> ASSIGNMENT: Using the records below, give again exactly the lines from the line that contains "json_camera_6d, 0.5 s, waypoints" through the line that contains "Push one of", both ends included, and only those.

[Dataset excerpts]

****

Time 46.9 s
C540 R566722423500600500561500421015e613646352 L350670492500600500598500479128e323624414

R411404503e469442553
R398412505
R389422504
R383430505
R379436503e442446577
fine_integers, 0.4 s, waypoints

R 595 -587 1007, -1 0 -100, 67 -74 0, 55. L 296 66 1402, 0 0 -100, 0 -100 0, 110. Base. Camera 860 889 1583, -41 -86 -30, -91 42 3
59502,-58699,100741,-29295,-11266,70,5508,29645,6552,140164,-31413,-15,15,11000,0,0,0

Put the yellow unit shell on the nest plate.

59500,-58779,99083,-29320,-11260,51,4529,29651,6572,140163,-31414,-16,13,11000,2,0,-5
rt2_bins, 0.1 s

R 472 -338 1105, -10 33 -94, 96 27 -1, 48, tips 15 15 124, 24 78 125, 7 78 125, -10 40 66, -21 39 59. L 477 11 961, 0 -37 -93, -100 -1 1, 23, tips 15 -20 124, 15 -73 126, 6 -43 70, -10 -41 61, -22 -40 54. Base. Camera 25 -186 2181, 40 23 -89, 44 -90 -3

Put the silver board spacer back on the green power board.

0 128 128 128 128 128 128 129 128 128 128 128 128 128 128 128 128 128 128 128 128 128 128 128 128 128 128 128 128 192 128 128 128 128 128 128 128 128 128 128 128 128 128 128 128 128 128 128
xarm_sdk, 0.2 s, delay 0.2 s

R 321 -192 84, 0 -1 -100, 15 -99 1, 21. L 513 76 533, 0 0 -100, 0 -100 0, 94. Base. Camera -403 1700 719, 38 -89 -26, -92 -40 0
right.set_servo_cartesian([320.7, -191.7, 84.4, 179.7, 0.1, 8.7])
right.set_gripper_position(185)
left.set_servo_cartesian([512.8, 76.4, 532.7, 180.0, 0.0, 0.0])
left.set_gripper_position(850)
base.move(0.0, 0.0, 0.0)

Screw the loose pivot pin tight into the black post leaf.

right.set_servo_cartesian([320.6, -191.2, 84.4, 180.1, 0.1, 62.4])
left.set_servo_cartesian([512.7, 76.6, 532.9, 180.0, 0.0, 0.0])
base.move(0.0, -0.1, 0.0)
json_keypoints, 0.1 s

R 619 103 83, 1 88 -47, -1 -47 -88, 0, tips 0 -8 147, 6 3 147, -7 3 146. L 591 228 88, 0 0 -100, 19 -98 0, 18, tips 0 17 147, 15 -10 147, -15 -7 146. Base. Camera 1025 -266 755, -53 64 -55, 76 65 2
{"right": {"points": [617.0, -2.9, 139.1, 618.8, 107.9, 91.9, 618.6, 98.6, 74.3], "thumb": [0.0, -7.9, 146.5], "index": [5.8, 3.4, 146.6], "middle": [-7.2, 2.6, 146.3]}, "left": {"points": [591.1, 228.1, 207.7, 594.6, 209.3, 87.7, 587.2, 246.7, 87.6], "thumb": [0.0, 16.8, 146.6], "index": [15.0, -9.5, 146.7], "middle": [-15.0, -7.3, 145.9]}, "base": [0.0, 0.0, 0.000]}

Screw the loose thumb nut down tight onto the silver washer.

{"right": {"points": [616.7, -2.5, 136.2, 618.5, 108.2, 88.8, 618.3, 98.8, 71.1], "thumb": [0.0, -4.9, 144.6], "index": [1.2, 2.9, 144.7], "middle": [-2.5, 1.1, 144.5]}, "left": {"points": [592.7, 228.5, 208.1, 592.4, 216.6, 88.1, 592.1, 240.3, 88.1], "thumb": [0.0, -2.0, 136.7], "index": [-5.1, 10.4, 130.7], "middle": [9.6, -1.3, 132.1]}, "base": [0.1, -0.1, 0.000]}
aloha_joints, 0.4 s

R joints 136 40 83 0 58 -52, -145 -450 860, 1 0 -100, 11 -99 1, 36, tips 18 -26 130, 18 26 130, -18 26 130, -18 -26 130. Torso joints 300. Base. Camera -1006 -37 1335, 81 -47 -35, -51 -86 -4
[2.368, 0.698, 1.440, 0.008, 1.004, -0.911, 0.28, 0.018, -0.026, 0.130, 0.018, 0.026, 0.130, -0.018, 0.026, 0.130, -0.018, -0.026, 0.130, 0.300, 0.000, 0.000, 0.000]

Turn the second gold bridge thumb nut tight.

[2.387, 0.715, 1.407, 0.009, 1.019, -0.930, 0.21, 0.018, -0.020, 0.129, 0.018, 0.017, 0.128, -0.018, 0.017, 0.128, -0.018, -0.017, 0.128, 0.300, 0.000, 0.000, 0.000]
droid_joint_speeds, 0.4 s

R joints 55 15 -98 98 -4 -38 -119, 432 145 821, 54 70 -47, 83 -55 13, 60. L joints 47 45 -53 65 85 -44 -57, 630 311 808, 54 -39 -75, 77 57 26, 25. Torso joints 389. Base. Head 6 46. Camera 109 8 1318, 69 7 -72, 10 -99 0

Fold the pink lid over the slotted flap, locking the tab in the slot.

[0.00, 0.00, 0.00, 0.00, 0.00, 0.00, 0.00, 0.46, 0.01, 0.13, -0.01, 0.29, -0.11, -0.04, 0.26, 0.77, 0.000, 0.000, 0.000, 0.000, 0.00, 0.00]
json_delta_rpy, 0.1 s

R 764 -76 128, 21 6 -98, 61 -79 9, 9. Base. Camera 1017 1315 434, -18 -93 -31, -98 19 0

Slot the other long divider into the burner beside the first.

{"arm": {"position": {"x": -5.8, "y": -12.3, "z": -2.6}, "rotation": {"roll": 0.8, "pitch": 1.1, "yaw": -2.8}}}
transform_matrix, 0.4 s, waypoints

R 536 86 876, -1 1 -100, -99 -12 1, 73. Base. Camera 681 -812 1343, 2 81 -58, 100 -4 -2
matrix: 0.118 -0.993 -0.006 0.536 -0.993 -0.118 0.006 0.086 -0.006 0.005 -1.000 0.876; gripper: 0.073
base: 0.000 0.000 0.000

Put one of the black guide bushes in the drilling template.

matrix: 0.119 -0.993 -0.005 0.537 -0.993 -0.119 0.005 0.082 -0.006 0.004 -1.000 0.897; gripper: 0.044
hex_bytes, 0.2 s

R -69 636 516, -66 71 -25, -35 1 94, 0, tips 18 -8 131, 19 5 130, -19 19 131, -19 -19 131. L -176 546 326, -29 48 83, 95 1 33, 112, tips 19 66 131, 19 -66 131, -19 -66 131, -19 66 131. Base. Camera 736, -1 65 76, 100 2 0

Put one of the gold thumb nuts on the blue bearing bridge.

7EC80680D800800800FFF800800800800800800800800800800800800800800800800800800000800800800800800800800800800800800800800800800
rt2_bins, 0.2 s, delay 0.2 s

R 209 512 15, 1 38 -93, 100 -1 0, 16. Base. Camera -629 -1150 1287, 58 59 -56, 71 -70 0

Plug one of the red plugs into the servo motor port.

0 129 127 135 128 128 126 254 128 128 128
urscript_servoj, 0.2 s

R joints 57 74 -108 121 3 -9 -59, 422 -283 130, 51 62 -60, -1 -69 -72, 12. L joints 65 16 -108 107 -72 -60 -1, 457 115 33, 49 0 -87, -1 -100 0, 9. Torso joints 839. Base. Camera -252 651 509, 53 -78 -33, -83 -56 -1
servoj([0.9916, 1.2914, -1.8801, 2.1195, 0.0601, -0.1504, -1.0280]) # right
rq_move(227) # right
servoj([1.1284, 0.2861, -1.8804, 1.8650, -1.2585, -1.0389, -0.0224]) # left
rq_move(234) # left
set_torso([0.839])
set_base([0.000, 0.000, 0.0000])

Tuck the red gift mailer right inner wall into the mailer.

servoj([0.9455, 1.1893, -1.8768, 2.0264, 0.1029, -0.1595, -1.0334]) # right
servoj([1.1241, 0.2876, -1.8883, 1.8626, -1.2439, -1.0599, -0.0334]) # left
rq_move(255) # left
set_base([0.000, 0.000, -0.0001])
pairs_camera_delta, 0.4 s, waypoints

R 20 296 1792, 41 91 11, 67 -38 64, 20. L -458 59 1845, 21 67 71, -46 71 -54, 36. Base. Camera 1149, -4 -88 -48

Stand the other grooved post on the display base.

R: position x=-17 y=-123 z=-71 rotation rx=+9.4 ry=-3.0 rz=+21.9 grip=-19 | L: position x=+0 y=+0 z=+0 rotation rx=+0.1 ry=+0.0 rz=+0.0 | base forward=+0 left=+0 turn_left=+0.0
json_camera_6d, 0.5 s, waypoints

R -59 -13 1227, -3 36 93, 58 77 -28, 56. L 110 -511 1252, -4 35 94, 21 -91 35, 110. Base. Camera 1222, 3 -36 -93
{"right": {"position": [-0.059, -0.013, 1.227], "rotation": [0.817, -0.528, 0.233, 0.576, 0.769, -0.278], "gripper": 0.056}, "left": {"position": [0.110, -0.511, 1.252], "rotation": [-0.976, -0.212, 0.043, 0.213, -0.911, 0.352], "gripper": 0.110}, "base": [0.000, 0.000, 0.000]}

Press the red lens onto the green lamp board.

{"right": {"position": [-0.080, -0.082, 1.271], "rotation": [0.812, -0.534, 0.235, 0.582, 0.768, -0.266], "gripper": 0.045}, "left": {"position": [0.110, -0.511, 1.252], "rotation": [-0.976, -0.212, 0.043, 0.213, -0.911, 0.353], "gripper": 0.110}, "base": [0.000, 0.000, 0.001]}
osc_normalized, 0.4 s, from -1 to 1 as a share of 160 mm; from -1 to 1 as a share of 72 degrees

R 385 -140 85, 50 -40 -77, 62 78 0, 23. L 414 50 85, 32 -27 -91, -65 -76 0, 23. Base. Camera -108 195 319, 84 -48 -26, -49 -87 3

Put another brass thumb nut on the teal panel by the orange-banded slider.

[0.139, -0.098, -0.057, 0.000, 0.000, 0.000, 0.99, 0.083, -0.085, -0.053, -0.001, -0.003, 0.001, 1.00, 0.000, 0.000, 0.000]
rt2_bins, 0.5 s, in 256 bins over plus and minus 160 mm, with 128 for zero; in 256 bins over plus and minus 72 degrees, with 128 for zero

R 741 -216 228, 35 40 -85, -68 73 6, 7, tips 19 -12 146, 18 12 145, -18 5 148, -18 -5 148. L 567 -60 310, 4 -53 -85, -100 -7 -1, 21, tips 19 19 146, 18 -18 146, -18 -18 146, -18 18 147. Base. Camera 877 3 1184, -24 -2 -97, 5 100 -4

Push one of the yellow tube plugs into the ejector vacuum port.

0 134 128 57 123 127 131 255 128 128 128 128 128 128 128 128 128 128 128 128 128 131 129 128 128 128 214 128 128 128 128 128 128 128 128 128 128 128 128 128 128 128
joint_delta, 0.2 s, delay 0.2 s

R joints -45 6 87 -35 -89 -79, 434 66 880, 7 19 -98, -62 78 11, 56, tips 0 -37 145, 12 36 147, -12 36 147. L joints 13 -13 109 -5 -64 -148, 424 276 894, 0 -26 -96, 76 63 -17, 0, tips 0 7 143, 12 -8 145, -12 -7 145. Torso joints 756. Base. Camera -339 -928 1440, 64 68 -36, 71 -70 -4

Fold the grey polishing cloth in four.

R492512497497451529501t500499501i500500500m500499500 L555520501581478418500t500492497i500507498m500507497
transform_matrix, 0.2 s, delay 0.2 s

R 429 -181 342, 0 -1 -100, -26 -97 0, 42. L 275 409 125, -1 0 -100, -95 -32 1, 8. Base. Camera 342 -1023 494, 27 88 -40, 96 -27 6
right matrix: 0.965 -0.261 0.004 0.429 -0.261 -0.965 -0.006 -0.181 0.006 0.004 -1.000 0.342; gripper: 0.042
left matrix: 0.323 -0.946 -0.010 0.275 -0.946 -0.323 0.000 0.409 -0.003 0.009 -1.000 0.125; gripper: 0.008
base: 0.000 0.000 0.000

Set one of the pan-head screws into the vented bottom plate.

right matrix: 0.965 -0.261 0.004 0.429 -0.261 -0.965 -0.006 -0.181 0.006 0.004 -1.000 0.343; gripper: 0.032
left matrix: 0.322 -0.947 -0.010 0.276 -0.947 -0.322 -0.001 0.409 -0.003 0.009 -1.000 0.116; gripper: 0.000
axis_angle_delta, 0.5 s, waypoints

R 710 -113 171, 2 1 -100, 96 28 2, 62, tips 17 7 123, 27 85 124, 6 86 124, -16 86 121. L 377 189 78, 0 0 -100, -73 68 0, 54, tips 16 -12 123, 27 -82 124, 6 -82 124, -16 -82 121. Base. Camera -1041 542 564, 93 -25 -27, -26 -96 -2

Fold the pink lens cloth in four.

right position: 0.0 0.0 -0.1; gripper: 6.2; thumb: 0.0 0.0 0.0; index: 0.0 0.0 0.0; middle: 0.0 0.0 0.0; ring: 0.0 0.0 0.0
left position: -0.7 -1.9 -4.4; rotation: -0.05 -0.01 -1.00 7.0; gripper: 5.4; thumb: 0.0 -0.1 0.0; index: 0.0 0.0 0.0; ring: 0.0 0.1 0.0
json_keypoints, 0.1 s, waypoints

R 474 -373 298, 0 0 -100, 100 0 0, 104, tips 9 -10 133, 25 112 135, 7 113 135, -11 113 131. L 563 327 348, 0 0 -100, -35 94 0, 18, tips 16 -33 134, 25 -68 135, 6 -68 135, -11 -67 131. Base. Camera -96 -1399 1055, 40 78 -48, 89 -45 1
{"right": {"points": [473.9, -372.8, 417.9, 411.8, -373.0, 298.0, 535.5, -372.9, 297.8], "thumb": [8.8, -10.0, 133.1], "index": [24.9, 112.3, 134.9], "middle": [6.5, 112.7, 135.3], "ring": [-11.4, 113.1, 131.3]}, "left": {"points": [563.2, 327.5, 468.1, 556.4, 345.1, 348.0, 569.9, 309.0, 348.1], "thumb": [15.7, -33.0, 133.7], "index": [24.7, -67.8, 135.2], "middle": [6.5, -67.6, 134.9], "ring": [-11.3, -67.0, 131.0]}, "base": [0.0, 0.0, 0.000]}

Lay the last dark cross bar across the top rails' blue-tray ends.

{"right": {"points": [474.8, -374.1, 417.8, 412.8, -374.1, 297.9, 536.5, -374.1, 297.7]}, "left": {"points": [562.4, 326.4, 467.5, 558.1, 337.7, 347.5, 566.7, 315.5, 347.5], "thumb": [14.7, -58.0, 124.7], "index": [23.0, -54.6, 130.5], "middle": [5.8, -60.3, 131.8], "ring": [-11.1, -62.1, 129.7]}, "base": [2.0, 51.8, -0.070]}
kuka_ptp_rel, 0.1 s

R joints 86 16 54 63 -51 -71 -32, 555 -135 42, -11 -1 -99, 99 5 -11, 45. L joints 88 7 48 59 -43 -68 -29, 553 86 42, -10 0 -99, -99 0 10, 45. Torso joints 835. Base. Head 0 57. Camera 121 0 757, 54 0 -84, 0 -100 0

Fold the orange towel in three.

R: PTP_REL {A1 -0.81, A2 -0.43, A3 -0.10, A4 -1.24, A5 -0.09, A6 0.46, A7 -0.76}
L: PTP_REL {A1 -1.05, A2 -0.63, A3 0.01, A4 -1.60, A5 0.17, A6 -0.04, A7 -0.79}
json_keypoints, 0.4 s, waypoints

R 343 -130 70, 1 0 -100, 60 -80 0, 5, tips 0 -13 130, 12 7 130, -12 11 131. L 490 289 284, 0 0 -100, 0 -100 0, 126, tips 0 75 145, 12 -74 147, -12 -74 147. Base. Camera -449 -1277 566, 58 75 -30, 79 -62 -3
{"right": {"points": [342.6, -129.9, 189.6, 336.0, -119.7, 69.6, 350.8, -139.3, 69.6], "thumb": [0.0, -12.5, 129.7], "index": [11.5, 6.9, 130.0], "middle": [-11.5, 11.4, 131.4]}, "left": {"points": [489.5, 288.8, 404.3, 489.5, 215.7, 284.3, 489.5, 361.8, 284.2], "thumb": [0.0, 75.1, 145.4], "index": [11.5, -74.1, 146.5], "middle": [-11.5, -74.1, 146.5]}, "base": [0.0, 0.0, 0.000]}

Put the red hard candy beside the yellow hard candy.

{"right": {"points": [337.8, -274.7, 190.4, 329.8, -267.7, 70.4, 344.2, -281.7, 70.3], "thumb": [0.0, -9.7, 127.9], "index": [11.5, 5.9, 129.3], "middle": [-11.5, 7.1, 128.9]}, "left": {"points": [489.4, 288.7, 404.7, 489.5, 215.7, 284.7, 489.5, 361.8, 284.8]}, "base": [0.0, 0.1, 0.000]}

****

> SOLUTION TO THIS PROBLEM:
json_camera_6d, 0.5 s, waypoints

R -59 -13 1227, -3 36 93, 58 77 -28, 56. L 110 -511 1252, -4 35 94, 21 -91 35, 110. Base. Camera 1222, 3 -36 -93
{"right": {"position": [-0.059, -0.013, 1.227], "rotation": [0.817, -0.528, 0.233, 0.576, 0.769, -0.278], "gripper": 0.056}, "left": {"position": [0.110, -0.511, 1.252], "rotation": [-0.976, -0.212, 0.043, 0.213, -0.911, 0.352], "gripper": 0.110}, "base": [0.000, 0.000, 0.000]}

Press the red lens onto the green lamp board.

{"right": {"position": [-0.080, -0.082, 1.271], "rotation": [0.812, -0.534, 0.235, 0.582, 0.768, -0.266], "gripper": 0.045}, "left": {"position": [0.110, -0.511, 1.252], "rotation": [-0.976, -0.212, 0.043, 0.213, -0.911, 0.353], "gripper": 0.110}, "base": [0.000, 0.000, 0.001]}
osc_normalized, 0.4 s, from -1 to 1 as a share of 160 mm; from -1 to 1 as a share of 72 degrees

R 385 -140 85, 50 -40 -77, 62 78 0, 23. L 414 50 85, 32 -27 -91, -65 -76 0, 23. Base. Camera -108 195 319, 84 -48 -26, -49 -87 3

Put another brass thumb nut on the teal panel by the orange-banded slider.

[0.139, -0.098, -0.057, 0.000, 0.000, 0.000, 0.99, 0.083, -0.085, -0.053, -0.001, -0.003, 0.001, 1.00, 0.000, 0.000, 0.000]
rt2_bins, 0.5 s, in 256 bins over plus and minus 160 mm, with 128 for zero; in 256 bins over plus and minus 72 degrees, with 128 for zero

R 741 -216 228, 35 40 -85, -68 73 6, 7, tips 19 -12 146, 18 12 145, -18 5 148, -18 -5 148. L 567 -60 310, 4 -53 -85, -100 -7 -1, 21, tips 19 19 146, 18 -18 146, -18 -18 146, -18 18 147. Base. Camera 877 3 1184, -24 -2 -97, 5 100 -4

Push one of the yellow tube plugs into the ejector vacuum port.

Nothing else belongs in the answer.